Release Date: September 14, 2010
Series: Crank #3
Age Group: Young Adult
Received From: Publisher
My Rating: 5 Stars
Hunter, Autumn, and Summer—three of Kristina Snow’s five children—live in different homes, with different guardians and different last names. They…more Hunter, Autumn, and Summer—three of Kristina Snow’s five children—live in different homes, with different guardians and different last names. They share only a predisposition for addiction and a host of troubled feelings toward the mother who barely knows them, a mother who has been riding with the monster, crank, for twenty years. Hunter is nineteen, angry, getting by in college with a job at a radio station, a girlfriend he loves in the only way he knows how, and the occasional party. He’s struggling to understand why his mother left him, when he unexpectedly meets his rapist father, and things get even more complicated. Autumn lives with her single aunt and alcoholic grandfather. When her aunt gets married, and the only family she’s ever known crumbles, Autumn’s compulsive habits lead her to drink. And the consequences of her decisions suggest that there’s more of Kristina in her than she’d like to believe. Summer doesn’t know about Hunter, Autumn, or their two youngest brothers, Donald and David. To her, family is only abuse at the hands of her father’s girlfriends and a slew of foster parents. Doubt and loneliness overwhelm her, and she, too, teeters on the edge of her mother’s notorious legacy. As each searches for real love and true family, they find themselves pulled toward the one person who links them together—Kristina, Bree, mother, addict. But it is in each other, and in themselves, that they find the trust, the courage, the hope to break the cycle.
Told in three voices and punctuated by news articles chronicling the family’s story, FALLOUT is the stunning conclusion to the trilogy begun by CRANK and GLASS, and a testament to the harsh reality that addiction is never just one person’s problem.

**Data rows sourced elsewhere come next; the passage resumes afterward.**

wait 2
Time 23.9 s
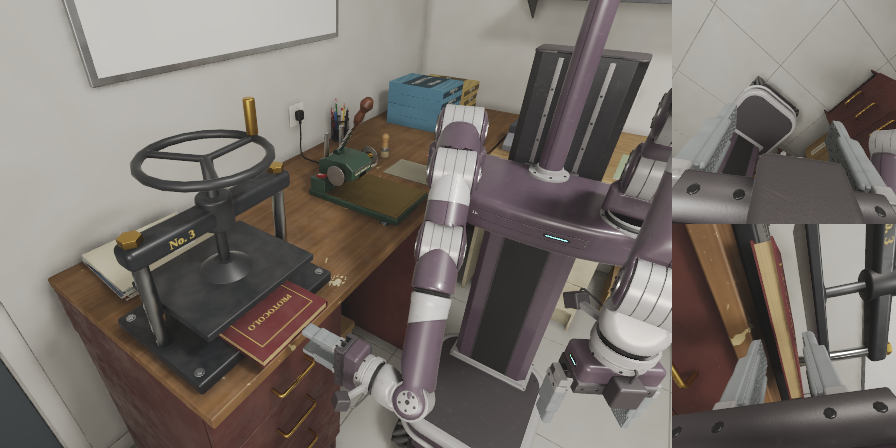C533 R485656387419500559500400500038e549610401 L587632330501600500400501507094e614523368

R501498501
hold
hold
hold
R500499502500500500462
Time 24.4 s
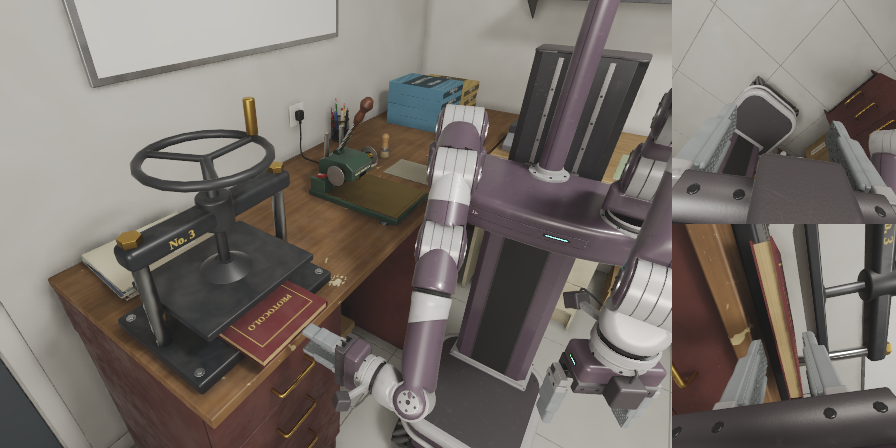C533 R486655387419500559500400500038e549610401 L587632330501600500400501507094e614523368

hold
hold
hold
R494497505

I’m notorious for not reading blurbs to sequels. What’s the point, because you already know you like the series! But sometimes this means I get surprises. Like with Fallout by Ellen Hopkins. At first I thought ‘WHERE’S KRISTINA!!?’ But after thinking about it I realized the genius behind the decision to make the book from Kristina’s children’s point of view. We all know that Kristina isn’t going to get better. Not for a long time. So, Ellen Hopkins takes a big leap with this one and makes it 20 years after Glass. It worked flawlessly.
These books never cease to amaze and horrify me. Since the main voices in this book weren’t hopeless drug addicts it wasn’t as horrifying. At least not from that angle. In Fallout we get a glimpse of the after effects. We see how Kristina’s addiction affects everyone in her life and some people that will never even know her. Hunter, Autumn and Summer’s voices come through so loud and clear. They have to deal with so many things, not having a mother, a predisposition to addiction, and all the regular teenage issues.
Ellen Hopkins verse is as beautiful as always. This is the third book I have read by her now, and I’m still in awe of her talent. I don’t know that I will ever be able to read another authors verse without comparing it to Ellen’s. And I have found anyone else that stacks up yet.
Overall, this was a great conclusion to the Crank trilogy. Most everything was wrapped up nicely or as nicely as you can expect from such a heartbreaking story. If you haven’t read these books yet, I suggest you do so and soon!